Playlist: Pale Master

Pale Master Press Shot

Welcome to the final TDN playlist of 2018, in which Mike Pinnington speaks to Pale Master’s JC about slow burn ideas coming to fruition, tactile releases and encouraging an “honest dynamic” with artists…

The Double Negative: How (and when) did the label come about, and were there any particular inspirations or things that led you to it?

JC: I started Pale Master towards the end of 2016, but I’d been toying with the idea for a good three years before that. I’d attended a talk by Jeff Travis the founder of Rough Trade and he spoke about how he worked with artists and made the distinction between asking if you can have someone’s work (for release) and asking if you can help an artist in any way. The former being a somewhat selfish act where you are already coming at a project with a bias, whereas the latter makes for a much more balanced dialogue. Asking an artist how you can help them creates an honest dynamic and frees the collaboration to move in a more natural way. I see Pale Master as a platform for collaborating with artists.

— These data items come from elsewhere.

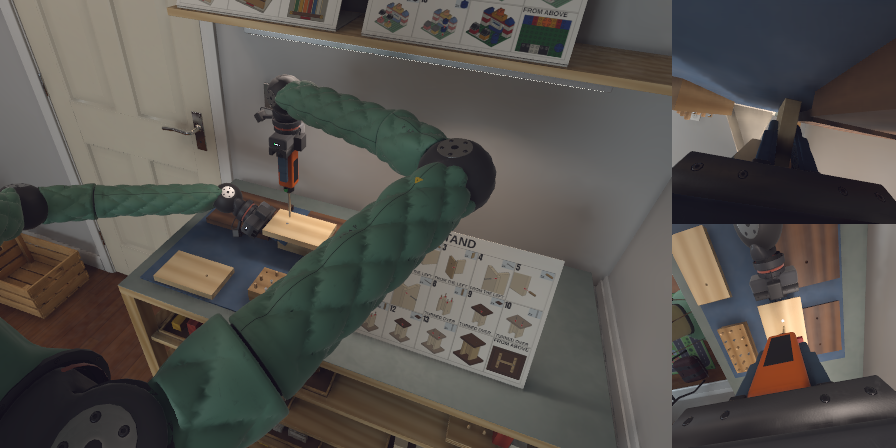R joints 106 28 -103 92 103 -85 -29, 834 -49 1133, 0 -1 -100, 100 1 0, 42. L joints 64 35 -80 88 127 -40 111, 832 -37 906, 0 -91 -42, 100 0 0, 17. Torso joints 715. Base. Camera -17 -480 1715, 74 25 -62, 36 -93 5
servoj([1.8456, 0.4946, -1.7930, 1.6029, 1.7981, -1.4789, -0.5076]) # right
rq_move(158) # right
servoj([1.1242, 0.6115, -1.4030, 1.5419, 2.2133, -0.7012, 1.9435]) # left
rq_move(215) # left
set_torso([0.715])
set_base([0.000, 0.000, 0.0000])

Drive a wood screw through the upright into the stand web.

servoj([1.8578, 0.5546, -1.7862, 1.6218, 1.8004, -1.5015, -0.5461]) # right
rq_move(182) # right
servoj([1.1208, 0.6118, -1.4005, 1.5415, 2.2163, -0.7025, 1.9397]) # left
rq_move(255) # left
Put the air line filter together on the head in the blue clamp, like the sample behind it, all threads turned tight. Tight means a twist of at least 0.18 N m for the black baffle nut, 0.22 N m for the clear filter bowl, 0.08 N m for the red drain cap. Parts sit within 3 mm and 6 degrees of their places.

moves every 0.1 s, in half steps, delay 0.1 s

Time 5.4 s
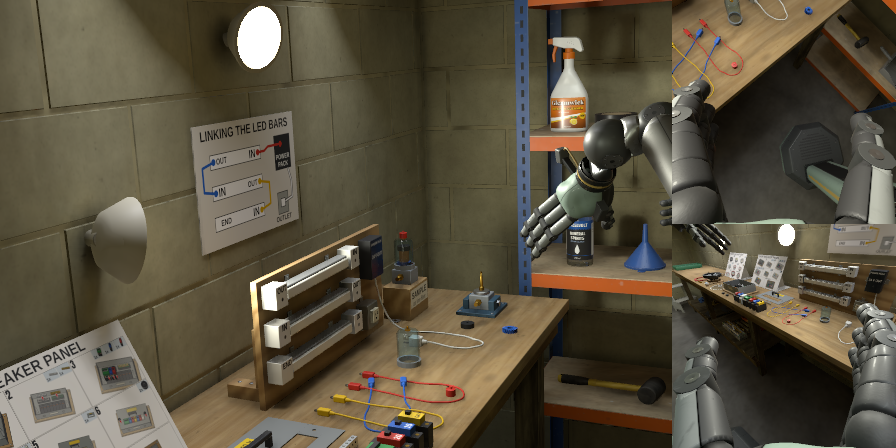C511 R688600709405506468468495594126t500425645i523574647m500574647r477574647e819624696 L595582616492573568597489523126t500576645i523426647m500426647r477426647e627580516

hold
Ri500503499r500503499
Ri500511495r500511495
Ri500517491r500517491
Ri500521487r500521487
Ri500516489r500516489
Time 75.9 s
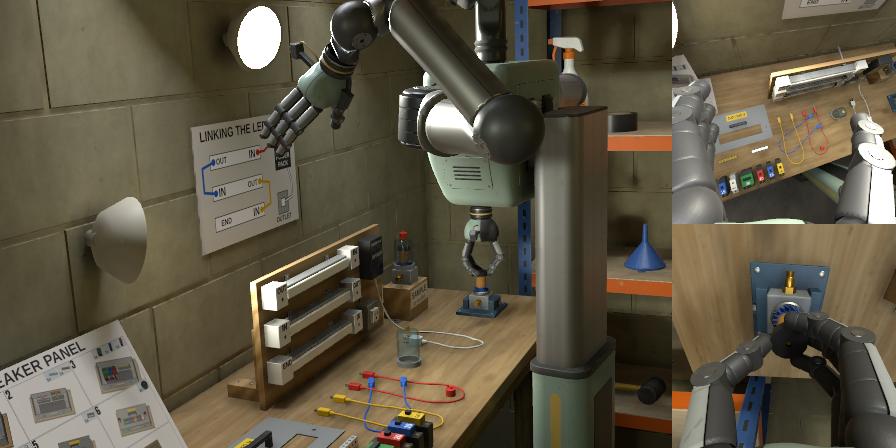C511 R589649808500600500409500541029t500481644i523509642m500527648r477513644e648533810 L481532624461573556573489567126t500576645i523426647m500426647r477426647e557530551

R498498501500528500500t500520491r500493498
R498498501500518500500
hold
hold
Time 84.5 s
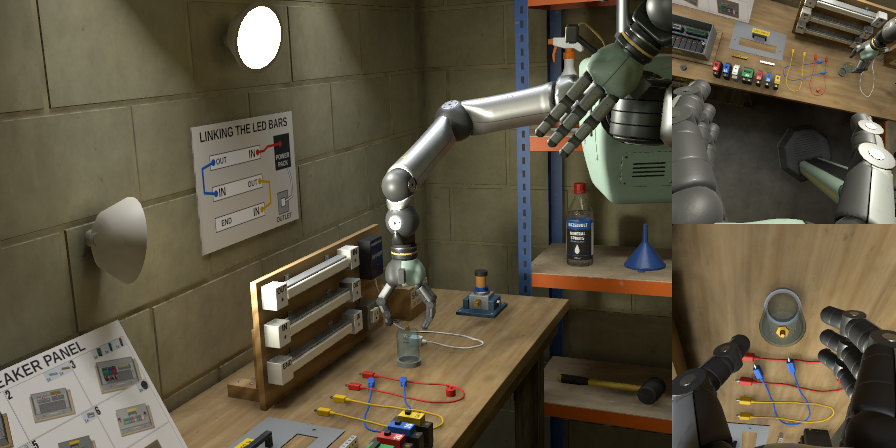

The first release we did was EP64. I’d shared a bill with them at a show in Bristol, (this was a month or two before Pale Master was set up) and thought what they were doing was really engaging. We carried on talking during the weeks that followed and decided to work on a release for a new label I was starting. We set up a show for them in Liverpool – which subsequently became the label’s launch show – and recorded their performance, which we put out as one of our first releases.

“Listening back to that recording, it’s clear how much energy was in that room”

Listening back to that recording now, it’s clear how much energy was in that room; it was a very small space at the back of a vintage clothes shop on Duke Street. The crowd where hanging on the trio’s every move and they played flat out for over 40 minutes, feeding off that energy and throwing it back out into the space. I am forever indebted to EP64 and Dan from UKAEA – another of our initial releases – for entrusting me with their work and allowing me to get the label off the ground.

How would you characterise the sound of the label?

I’m drawn towards artists whose work and the process of creating that work I find engaging. One of the early concepts of the label was to explore the space between digital realms and the real world, and how you could work across both of these two spaces whilst giving them an equal economy. There’s a huge discourse around physical media (decline in CD sales, the re-emergence of vinyl and the tape scene) versus virtual spaces, (streaming platforms, downloading, social media). I wanted to explore what it meant to make the space in-between this discourse tangible and what the currency of this low temperature cybernetic space looked/sounded like. We’re still working on the answer to this question.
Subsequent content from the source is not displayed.